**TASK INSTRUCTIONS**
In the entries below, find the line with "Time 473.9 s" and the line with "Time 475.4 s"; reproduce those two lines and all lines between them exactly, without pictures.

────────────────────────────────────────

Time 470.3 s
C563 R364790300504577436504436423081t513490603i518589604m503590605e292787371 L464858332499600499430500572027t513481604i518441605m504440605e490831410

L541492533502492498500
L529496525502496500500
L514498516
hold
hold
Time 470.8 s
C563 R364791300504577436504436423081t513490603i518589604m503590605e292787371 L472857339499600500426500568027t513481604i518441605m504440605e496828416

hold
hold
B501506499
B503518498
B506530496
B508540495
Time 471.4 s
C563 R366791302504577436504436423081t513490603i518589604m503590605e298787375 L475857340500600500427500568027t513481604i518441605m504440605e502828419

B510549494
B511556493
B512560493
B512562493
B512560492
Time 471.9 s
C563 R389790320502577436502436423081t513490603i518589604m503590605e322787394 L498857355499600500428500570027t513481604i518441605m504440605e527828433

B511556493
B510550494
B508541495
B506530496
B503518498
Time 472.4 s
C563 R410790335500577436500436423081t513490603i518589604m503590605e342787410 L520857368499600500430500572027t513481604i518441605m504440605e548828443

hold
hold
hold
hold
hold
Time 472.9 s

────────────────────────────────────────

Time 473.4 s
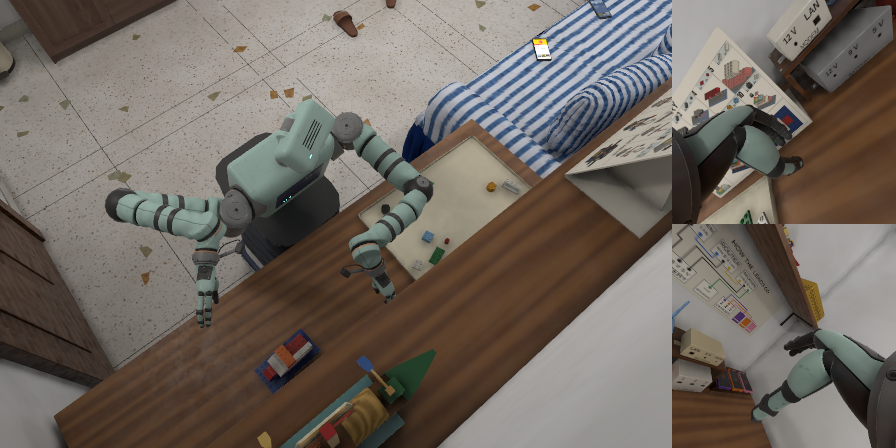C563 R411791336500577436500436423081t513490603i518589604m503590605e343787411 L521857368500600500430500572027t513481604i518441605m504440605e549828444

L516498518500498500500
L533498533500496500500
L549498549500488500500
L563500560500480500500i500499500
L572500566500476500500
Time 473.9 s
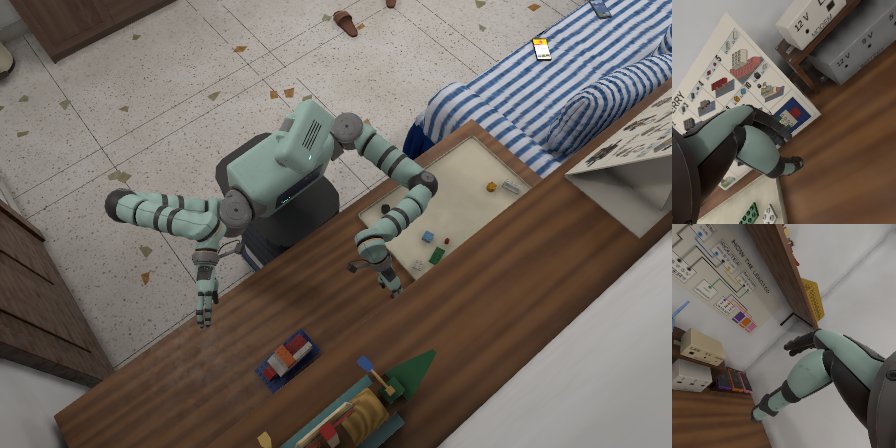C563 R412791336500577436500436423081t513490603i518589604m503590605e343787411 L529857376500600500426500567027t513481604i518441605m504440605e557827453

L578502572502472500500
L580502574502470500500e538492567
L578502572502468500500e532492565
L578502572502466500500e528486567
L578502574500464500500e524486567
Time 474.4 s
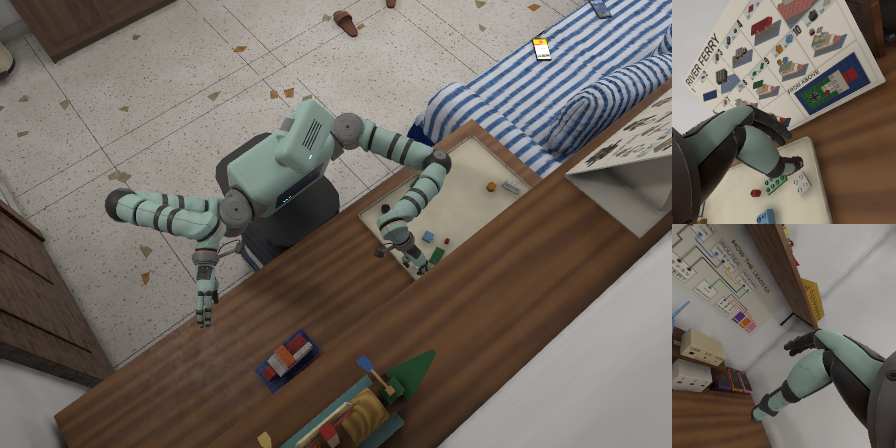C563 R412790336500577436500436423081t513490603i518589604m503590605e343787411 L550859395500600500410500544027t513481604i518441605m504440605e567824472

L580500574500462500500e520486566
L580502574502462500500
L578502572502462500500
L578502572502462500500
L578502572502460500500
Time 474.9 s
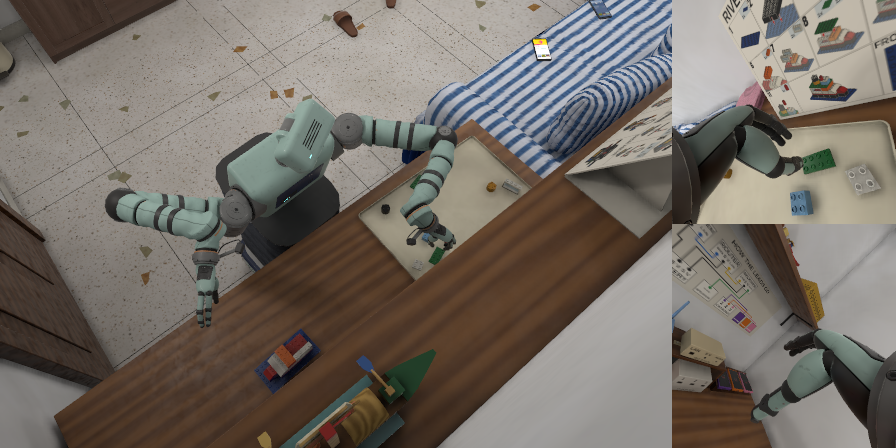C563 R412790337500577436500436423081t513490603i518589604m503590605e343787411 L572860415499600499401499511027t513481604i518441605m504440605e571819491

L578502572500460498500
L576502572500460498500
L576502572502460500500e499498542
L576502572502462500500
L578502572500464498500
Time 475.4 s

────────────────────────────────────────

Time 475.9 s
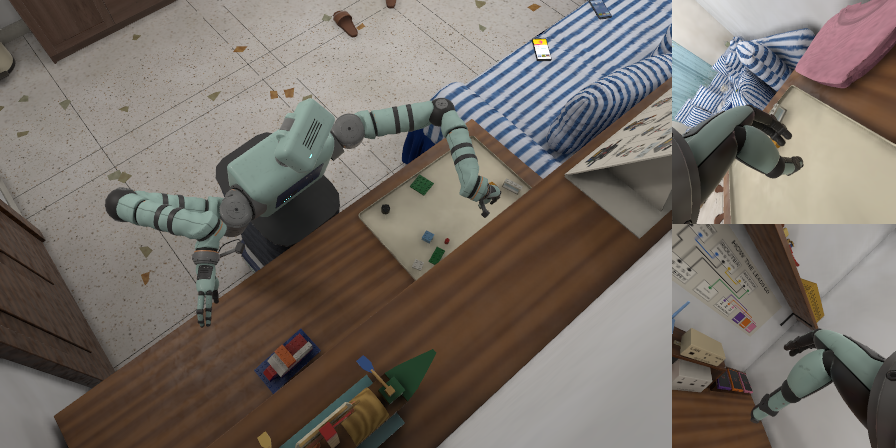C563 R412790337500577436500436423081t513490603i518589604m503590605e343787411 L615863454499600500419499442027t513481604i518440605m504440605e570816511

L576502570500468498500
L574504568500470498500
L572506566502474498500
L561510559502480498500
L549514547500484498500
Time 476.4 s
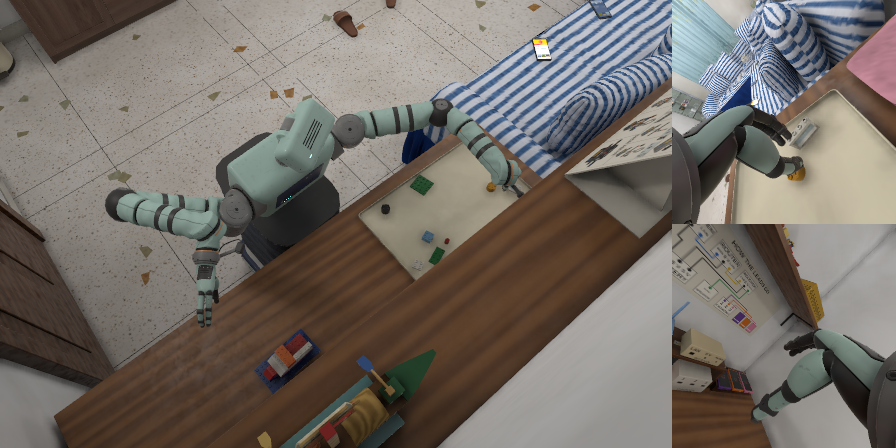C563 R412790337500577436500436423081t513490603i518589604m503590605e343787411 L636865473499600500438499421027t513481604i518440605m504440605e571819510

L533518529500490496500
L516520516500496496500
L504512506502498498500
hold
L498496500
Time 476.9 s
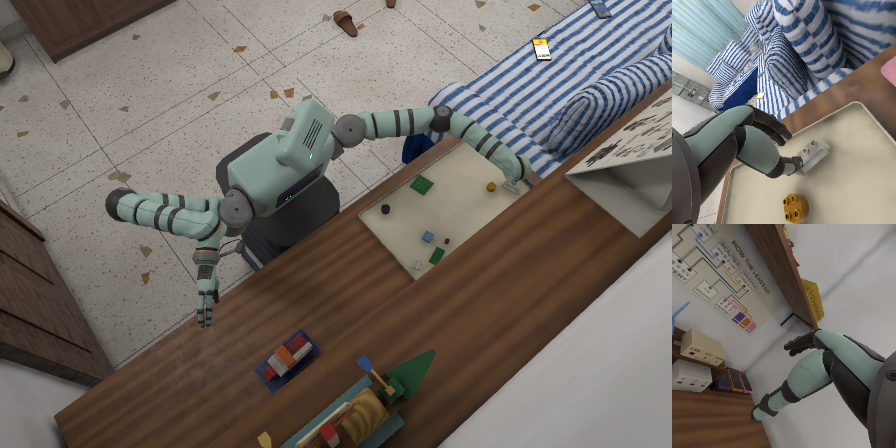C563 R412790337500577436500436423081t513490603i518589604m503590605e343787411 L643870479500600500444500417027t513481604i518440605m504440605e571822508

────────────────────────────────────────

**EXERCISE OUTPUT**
Time 473.9 s
C563 R412791336500577436500436423081t513490603i518589604m503590605e343787411 L529857376500600500426500567027t513481604i518441605m504440605e557827453

L578502572502472500500
L580502574502470500500e538492567
L578502572502468500500e532492565
L578502572502466500500e528486567
L578502574500464500500e524486567
Time 474.4 s
C563 R412790336500577436500436423081t513490603i518589604m503590605e343787411 L550859395500600500410500544027t513481604i518441605m504440605e567824472

L580500574500462500500e520486566
L580502574502462500500
L578502572502462500500
L578502572502462500500
L578502572502460500500
Time 474.9 s
C563 R412790337500577436500436423081t513490603i518589604m503590605e343787411 L572860415499600499401499511027t513481604i518441605m504440605e571819491

L578502572500460498500
L576502572500460498500
L576502572502460500500e499498542
L576502572502462500500
L578502572500464498500
Time 475.4 s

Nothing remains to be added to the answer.